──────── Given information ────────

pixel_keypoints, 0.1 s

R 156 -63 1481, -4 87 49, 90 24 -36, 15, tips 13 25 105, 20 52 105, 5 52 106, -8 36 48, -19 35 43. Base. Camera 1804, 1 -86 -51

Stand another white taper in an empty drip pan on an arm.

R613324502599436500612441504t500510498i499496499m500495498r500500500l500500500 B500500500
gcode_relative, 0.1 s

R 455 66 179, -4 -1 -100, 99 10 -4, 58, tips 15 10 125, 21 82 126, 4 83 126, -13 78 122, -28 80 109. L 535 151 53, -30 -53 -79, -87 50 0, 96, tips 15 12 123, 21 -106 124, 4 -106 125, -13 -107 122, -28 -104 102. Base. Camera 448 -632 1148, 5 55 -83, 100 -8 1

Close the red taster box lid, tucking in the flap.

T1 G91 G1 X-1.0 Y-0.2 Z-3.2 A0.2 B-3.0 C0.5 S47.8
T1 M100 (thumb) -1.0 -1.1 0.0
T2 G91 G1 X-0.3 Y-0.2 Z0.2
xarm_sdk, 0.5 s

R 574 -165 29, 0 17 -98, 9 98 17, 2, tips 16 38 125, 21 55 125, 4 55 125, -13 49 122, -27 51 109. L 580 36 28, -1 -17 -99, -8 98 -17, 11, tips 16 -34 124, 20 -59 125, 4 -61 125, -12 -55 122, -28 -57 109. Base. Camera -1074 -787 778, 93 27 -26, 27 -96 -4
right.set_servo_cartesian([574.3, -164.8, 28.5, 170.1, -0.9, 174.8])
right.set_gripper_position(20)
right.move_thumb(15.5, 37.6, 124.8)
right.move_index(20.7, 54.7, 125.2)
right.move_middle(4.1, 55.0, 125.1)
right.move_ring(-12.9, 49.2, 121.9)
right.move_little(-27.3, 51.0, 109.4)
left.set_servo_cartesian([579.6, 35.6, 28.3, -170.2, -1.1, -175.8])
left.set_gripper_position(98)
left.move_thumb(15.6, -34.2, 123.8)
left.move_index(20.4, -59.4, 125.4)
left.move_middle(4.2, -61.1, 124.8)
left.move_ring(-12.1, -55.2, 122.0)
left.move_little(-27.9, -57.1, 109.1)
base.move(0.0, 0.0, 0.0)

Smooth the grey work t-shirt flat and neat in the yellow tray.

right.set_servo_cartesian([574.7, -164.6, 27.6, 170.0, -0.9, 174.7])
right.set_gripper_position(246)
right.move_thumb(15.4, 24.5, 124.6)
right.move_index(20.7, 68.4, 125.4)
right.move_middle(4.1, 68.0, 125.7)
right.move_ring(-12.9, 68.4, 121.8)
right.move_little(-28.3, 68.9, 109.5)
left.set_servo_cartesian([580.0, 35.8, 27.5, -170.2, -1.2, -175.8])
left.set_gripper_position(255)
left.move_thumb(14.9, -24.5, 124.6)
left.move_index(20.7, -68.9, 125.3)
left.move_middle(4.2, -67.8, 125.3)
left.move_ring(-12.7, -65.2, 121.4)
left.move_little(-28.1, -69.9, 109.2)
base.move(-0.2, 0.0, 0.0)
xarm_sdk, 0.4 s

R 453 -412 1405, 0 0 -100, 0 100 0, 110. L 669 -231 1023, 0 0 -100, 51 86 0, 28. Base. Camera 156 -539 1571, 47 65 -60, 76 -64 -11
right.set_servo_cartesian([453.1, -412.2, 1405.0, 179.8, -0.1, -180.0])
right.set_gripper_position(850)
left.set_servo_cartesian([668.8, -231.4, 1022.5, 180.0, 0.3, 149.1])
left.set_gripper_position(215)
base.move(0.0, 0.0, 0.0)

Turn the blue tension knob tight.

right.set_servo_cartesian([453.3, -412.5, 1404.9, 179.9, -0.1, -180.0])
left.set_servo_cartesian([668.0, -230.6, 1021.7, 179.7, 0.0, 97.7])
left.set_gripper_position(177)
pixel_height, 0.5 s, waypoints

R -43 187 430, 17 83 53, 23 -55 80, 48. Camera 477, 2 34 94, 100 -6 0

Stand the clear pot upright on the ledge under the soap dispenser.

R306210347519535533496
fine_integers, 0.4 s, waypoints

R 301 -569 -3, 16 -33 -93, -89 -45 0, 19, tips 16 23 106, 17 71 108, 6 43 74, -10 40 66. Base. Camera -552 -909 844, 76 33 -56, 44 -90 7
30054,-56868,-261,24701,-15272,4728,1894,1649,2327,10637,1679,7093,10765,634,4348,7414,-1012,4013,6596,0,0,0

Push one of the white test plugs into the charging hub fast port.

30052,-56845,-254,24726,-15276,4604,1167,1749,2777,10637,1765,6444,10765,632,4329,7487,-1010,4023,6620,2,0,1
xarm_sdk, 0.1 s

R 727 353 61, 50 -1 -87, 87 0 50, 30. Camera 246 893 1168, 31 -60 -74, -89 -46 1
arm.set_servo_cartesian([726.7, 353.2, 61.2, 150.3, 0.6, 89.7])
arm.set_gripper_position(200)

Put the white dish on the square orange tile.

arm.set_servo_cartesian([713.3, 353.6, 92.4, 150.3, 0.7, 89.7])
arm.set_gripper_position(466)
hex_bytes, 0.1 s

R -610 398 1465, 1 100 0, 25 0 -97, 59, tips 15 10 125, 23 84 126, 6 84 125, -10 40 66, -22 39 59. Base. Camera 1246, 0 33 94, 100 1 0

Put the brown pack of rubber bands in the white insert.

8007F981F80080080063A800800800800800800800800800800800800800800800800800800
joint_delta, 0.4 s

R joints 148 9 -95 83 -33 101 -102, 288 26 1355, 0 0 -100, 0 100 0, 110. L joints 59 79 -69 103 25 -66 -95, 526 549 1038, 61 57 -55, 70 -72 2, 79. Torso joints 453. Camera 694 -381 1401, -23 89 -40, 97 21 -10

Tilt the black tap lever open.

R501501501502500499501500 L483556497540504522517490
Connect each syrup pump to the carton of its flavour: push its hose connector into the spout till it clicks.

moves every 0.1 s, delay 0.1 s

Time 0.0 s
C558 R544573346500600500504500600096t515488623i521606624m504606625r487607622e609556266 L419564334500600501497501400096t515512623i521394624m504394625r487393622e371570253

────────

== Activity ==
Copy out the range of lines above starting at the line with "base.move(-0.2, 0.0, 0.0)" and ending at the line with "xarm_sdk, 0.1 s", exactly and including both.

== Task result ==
base.move(-0.2, 0.0, 0.0)
xarm_sdk, 0.4 s

R 453 -412 1405, 0 0 -100, 0 100 0, 110. L 669 -231 1023, 0 0 -100, 51 86 0, 28. Base. Camera 156 -539 1571, 47 65 -60, 76 -64 -11
right.set_servo_cartesian([453.1, -412.2, 1405.0, 179.8, -0.1, -180.0])
right.set_gripper_position(850)
left.set_servo_cartesian([668.8, -231.4, 1022.5, 180.0, 0.3, 149.1])
left.set_gripper_position(215)
base.move(0.0, 0.0, 0.0)

Turn the blue tension knob tight.

right.set_servo_cartesian([453.3, -412.5, 1404.9, 179.9, -0.1, -180.0])
left.set_servo_cartesian([668.0, -230.6, 1021.7, 179.7, 0.0, 97.7])
left.set_gripper_position(177)
pixel_height, 0.5 s, waypoints

R -43 187 430, 17 83 53, 23 -55 80, 48. Camera 477, 2 34 94, 100 -6 0

Stand the clear pot upright on the ledge under the soap dispenser.

R306210347519535533496
fine_integers, 0.4 s, waypoints

R 301 -569 -3, 16 -33 -93, -89 -45 0, 19, tips 16 23 106, 17 71 108, 6 43 74, -10 40 66. Base. Camera -552 -909 844, 76 33 -56, 44 -90 7
30054,-56868,-261,24701,-15272,4728,1894,1649,2327,10637,1679,7093,10765,634,4348,7414,-1012,4013,6596,0,0,0

Push one of the white test plugs into the charging hub fast port.

30052,-56845,-254,24726,-15276,4604,1167,1749,2777,10637,1765,6444,10765,632,4329,7487,-1010,4023,6620,2,0,1
xarm_sdk, 0.1 s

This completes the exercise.